Saint-Pétersbourg, la ville impériale

J’entre donc à Saint-Pétersbourg tel un conquérant sur sa selle, un conquérant qui l’a fait dans ses culottes par contre… J’ai réussi à percer le mur qui ceinture cette ville, l’autoroute circulaire A118. Même l’armée allemande n’avait pas réussi un exploit semblable durant la Deuxième Guerre mondiale! Je pédale donc maintenant tranquillement jusqu’à mon auberge où j’habiterai pour les sept prochains jours, le temps de refaire mes forces après ce tumultueux 1200 kilomètres et de visiter cette ville mythique. Je suis léger et fier d’avoir terminé la première partie de mon itinéraire à vélo. Je voulais voyager pour vivre intensément, je peux dire que c’est fait!

Je suis à Saint-Pétersbourg, la ville dont rêvait le tsar Pierre le Grand et qu’il fonde en 1703. Sa ville, il l’a fait construire par des dizaines de milliers de serfs, dont plusieurs mourront à l’ouvrage. Longtemps disputé aux Suédois, ce territoire stratégique bordé par la mer Baltique donne enfin un accès maritime à la Russie. Pierre le Grand voulait du même coup ouvrir « une fenêtre sur l’Europe », c’est pour cette raison qu’il la dote de palais, de ministères et d’églises au style occidental. Fini la Russie traditionnelle, slave, rustique et médiévale, la Russie moderne sera européenne. Saint-Pétersbourg, la ville impériale, la capitale de la Grande Russie du XVIIIe et XIXe siècle, cette grande Russie dont Vladimir Poutine est nostalgique et qu’il rêve de retrouver…

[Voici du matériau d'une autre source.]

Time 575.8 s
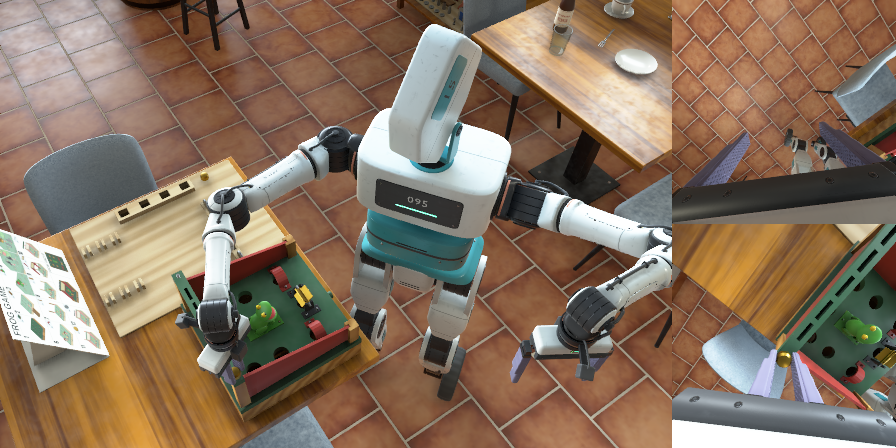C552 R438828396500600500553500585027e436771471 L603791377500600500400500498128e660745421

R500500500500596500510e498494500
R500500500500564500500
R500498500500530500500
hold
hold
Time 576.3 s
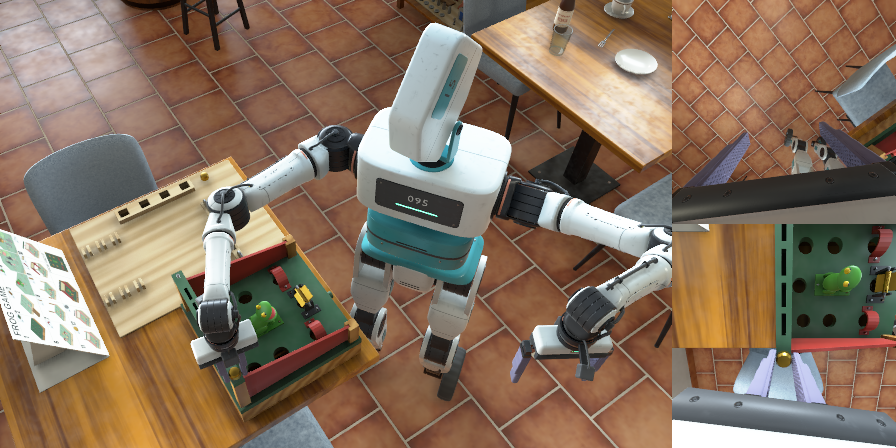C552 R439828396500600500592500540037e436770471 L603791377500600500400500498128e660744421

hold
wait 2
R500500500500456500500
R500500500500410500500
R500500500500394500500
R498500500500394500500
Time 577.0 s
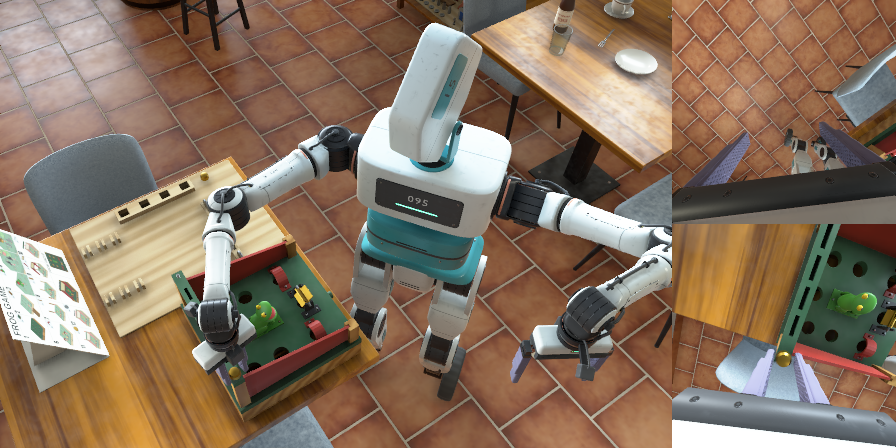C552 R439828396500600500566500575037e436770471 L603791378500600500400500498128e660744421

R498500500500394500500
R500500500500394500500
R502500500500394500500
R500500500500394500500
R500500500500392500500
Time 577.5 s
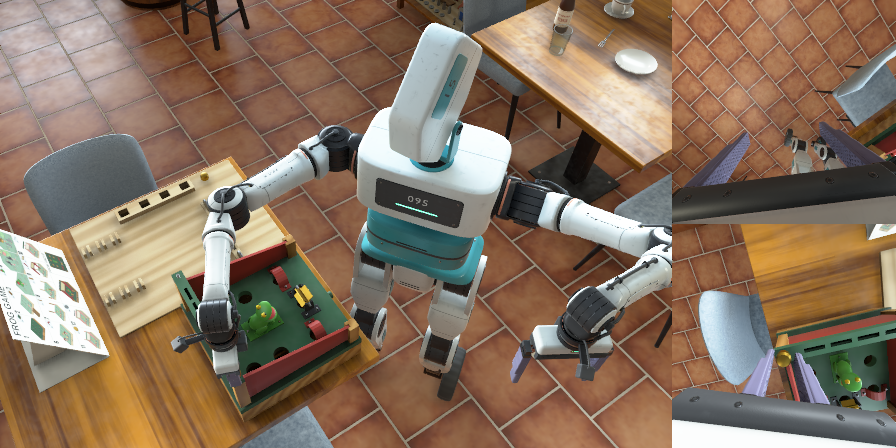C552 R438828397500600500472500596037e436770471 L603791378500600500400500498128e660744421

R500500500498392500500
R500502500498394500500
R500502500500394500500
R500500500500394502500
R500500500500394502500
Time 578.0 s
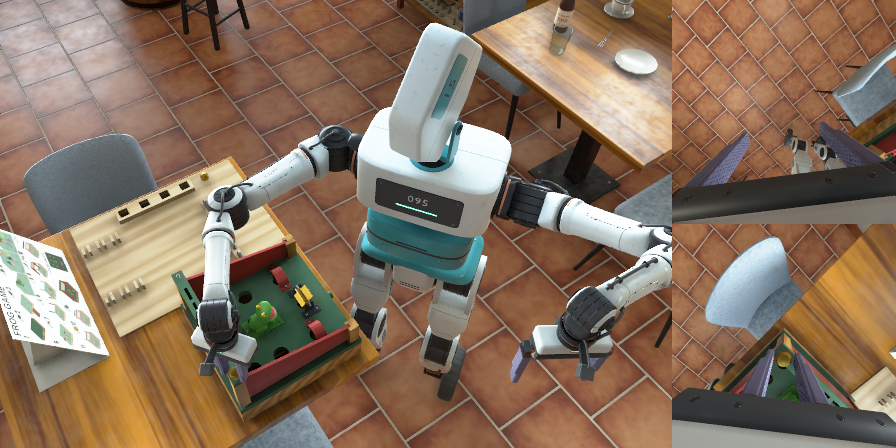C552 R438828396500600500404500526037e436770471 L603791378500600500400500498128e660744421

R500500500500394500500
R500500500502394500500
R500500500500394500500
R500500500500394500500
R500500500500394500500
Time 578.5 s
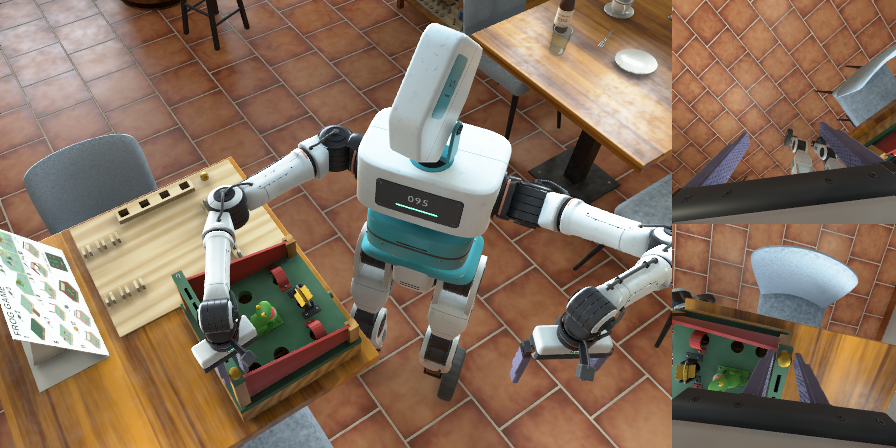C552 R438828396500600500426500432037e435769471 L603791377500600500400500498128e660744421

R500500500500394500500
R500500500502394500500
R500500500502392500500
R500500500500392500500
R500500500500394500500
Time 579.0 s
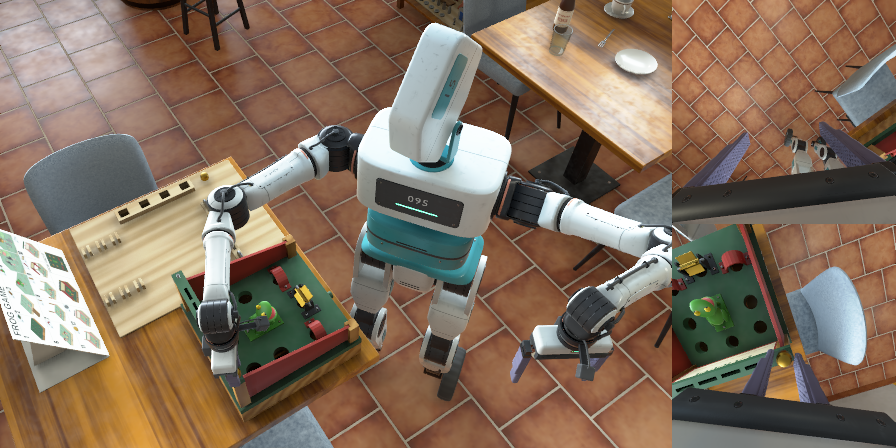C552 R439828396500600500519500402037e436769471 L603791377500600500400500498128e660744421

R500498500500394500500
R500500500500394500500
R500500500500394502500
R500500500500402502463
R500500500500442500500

Mon premier intérêt en allant à Saint-Pétersbourg était de visiter le musée de l’Ermitage, le plus grand des musées du monde. Incontournable. Ce musée est en fait un ensemble de palais, dont le célèbre palais d’Hiver, qui abritait la famille impériale. C’est aussi là que les bolchéviques, avec Lénine à leur tête, ont renversé le pouvoir en place en octobre 1917. Cet évènement marque le début de la révolution et l’avènement du régime socialiste qui transformera la Russie et le monde entier.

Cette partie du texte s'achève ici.